The Chinese economy grew around 10.1 percent last year, the deputy head of China's top economic planning agency told Reuters on Saturday, which amounts to the fastest pace of annual growth in three years.
Zhang Xiaoqiang, vice chairman of the National Development and Reform Commission, said the country's gross domestic product totalled about 39.5 trillion yuan ($6 trillion) in 2010.
The 2010 growth rate accelerated from a revised 9.2 percent expansion seen in 2009.
But Zhang noted that China may struggle to meet its 2011 inflation target of 4 percent as domestic labour costs climb and global commodity prices soar.
There are many factors that are putting upward pressure on domestic prices, and we must note that imported inflation is intensifying this year, he said at a trade forum.
Zhang reiterated the government aims for growth this year of 8 percent in China's economy, the world's biggest, but stressed that the task of keeping prices stable will top Beijing's agenda.

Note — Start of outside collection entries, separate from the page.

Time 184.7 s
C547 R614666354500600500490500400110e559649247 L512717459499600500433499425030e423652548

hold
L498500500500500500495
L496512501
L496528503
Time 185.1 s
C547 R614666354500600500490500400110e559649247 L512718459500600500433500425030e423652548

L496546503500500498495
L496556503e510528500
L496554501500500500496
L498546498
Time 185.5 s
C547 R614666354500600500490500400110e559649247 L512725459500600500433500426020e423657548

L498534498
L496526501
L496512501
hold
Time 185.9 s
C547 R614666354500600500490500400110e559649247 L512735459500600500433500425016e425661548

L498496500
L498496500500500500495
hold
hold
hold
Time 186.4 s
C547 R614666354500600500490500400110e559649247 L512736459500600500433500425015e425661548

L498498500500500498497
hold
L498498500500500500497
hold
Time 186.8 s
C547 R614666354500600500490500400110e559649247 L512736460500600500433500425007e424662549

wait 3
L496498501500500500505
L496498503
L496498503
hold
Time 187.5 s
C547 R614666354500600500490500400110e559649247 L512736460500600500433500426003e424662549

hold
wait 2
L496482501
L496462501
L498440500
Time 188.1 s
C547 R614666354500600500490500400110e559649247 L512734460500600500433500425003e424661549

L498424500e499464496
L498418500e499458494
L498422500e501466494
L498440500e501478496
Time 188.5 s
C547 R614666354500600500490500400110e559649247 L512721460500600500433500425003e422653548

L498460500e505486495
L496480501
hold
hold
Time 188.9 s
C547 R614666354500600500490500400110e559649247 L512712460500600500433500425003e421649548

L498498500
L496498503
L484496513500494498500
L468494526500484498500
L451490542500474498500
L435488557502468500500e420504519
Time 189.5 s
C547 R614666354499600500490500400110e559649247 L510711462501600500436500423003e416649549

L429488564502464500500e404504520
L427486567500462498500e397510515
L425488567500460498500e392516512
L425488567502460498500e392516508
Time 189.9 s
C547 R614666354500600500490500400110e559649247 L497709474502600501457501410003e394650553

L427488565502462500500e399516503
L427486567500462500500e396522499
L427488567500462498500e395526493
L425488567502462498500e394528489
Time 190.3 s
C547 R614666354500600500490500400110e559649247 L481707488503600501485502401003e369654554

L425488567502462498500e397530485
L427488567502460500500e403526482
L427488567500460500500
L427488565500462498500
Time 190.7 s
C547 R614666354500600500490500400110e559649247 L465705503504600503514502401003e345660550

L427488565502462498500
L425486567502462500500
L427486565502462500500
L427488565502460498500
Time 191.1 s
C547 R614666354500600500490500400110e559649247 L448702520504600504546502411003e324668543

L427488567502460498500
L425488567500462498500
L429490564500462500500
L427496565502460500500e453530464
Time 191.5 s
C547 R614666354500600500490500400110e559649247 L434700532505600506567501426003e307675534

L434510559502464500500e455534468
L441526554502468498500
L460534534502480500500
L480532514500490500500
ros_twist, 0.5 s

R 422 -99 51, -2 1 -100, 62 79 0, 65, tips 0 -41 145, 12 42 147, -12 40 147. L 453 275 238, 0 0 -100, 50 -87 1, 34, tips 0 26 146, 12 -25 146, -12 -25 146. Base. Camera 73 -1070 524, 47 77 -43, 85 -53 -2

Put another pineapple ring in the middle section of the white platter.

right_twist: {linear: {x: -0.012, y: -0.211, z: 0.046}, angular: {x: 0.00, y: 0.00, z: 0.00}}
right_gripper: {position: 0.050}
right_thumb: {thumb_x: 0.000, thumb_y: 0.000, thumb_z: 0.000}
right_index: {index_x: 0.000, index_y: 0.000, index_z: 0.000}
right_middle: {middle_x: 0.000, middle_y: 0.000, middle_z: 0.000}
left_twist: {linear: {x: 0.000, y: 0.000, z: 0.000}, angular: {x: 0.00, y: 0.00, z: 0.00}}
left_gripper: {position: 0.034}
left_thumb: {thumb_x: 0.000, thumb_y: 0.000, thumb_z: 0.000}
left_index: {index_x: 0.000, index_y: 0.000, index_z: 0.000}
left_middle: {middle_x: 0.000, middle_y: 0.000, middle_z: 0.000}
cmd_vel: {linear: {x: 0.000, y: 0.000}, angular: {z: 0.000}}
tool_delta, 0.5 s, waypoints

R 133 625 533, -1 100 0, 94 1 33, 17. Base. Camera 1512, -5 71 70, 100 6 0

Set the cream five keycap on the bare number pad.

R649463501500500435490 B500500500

He said uncertainties around the pace of recovery in the world economy could weigh on China's key export sector in 2011.
We may face big difficulties in growing our exports in the future, he said.
To get around that, Zhang said, Chinese exporters should endeavour to move up the manufacturing value chain and place less emphasis on volume and more on quality.
His assessment of China's outlook is less upbeat than that of China's Commerce Minister Chen Deming.
Chen said on Friday China's exports and imports will grow at a faster pace this year than in 2010.
Chinese exports jumped around 31 percent in 2010 from a year ago, while imports leapt nearly 39 percent.